Course specific prerequisites
Basic knowledge of physics, electromagnetic fields, and numerical work with MATLAB software.
Aim
The aim of the course is to provide the student with an up to date knowledge of concepts and techniques used in modern photonics. Different physical models for light propagation are discussed, and they are implemented using modern numerical methods. A wide area of optical phenomena and applications, from magnifying glasses and blackbody radiation, to lasers and the blue-ray readout head, is covered. The focus is on width rather than depth, which makes the course a good background for further in-depth studies in the field of photonics.

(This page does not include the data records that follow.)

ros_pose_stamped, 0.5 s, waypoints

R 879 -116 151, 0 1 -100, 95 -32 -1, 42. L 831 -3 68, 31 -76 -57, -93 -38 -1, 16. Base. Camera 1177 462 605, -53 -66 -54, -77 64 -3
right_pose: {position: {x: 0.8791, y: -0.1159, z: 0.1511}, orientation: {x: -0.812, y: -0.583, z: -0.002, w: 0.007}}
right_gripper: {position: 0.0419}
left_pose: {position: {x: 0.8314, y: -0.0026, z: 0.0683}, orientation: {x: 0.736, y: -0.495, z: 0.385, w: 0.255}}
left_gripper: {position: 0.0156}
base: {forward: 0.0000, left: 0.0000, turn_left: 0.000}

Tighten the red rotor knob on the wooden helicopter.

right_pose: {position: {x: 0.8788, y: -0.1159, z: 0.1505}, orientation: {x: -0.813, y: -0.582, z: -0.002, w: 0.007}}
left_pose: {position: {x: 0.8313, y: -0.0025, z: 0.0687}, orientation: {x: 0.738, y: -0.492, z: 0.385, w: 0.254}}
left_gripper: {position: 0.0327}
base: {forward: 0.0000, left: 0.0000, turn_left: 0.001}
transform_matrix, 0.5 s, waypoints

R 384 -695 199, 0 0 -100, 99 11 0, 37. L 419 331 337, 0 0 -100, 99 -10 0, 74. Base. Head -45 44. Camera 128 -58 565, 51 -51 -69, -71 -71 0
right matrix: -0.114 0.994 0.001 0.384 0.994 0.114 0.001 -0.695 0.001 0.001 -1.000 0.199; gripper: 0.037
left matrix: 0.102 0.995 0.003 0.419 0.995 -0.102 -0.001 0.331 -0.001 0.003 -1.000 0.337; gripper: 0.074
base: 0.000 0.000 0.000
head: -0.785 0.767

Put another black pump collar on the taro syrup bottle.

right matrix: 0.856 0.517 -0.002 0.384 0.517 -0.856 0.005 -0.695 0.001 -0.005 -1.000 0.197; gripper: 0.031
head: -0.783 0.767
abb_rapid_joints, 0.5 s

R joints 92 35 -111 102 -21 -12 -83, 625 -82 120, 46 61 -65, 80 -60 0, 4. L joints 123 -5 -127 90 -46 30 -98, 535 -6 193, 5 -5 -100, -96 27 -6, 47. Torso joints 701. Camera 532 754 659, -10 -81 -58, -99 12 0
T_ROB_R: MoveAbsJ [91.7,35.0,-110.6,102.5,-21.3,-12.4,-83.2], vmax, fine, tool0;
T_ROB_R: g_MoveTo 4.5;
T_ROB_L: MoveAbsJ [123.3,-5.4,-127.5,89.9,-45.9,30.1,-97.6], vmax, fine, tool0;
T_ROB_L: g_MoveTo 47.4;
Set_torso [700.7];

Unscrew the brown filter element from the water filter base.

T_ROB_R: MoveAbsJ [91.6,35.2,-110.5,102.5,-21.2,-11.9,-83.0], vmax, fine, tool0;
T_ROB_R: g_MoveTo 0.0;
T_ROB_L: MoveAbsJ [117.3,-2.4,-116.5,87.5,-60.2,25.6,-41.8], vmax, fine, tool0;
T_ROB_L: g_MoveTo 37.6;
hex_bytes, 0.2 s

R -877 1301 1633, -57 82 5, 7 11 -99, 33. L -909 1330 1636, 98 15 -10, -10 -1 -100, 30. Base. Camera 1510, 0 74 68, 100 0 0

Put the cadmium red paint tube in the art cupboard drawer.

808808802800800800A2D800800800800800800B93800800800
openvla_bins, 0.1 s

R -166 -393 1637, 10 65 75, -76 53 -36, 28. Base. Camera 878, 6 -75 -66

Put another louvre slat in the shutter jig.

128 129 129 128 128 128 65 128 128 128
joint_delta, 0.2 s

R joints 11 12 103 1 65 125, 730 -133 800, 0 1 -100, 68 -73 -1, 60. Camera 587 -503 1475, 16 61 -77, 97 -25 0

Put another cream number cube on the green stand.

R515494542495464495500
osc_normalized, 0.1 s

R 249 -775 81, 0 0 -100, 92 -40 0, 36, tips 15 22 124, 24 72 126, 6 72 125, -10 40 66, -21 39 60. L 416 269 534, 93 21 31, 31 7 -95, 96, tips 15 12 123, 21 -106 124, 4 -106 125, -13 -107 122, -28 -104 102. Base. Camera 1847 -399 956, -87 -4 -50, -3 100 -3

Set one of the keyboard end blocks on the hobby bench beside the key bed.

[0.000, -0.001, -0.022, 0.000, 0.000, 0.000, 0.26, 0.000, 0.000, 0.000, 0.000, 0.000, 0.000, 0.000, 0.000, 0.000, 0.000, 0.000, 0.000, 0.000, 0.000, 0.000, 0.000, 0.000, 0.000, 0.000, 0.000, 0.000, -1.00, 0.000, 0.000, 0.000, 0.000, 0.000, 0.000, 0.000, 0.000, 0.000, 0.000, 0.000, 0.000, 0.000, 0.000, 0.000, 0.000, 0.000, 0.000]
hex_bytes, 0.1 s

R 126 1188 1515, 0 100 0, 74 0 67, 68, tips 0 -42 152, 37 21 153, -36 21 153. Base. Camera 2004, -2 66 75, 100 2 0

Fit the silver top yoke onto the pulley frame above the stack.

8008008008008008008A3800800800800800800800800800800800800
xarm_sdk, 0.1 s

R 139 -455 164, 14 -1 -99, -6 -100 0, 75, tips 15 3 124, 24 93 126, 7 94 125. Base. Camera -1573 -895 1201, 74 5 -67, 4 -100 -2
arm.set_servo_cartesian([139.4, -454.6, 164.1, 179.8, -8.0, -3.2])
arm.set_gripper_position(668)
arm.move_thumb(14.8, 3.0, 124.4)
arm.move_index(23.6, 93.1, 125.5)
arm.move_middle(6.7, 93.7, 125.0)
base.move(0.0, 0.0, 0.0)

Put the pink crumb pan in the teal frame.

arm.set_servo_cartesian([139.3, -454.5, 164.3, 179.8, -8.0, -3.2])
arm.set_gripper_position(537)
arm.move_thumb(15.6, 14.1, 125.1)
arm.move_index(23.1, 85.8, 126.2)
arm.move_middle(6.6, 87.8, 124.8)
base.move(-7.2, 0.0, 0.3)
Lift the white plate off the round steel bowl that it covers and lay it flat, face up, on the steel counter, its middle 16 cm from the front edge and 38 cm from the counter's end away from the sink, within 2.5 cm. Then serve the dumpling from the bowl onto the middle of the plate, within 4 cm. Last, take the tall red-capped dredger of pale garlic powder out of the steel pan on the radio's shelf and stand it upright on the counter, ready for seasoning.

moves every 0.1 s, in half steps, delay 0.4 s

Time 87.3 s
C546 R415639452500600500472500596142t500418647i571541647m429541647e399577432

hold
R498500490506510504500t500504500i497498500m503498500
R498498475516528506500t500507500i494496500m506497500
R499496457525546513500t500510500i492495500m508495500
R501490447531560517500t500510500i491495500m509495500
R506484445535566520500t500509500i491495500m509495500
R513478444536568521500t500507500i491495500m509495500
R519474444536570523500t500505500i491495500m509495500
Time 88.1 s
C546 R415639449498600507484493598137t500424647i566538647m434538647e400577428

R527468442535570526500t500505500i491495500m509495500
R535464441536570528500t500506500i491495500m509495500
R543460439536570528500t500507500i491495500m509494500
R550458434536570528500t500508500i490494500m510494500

Learning outcomes (after completion of the course the student should be able to)
1. distinguish the four theories/models of light and apply the appropriate theory for a given optical problem
2. implement the different models as numerical functions, written in Matlab by the student and apply the code to perform numerical simulations of various optical systems
3. discuss and apply the theory of interaction of light with matter
4. describe qualitatively and quantitatively the generation of light by lasers; the transmission of light by Gaussian beams, diffraction, imaging, and optical fibers; and the manipulation of light by the use of electro-optic and non-linear optical effects
5. collect and evaluate experimental data in a photonics laboratory while taking into account laser safety
6. identify ethical issues in the area of photonics (and/or related areas) and discuss methods to deal with them, based on a basic theoretical framework.
Content
A. ray optics, wave optics,
B. beam optics, optical resonators,
C. Fourier optics, diffraction, image formation, holography,
D. electromagnetic optics, polarization, birefringence,
E. optical waveguides and fibers,
F. electro-optics, non-linear optics,
G. coherence, photon-atom interaction, amplifiers and lasers
Organisation
active lectures
exercise tutorials
numerical tutorials
numerical home assignments
laboratory exercises
laser safety home assignment
ethics seminars
ethics home assignments
Literature
B.E.A. Saleh and M.C. Teich: Fundamentals of Photonics, 2nd ed., 2007, Wiley.
Examination
Written exam, pass on all obligatory assignments, active participation in laboratory exercises and ethics seminars.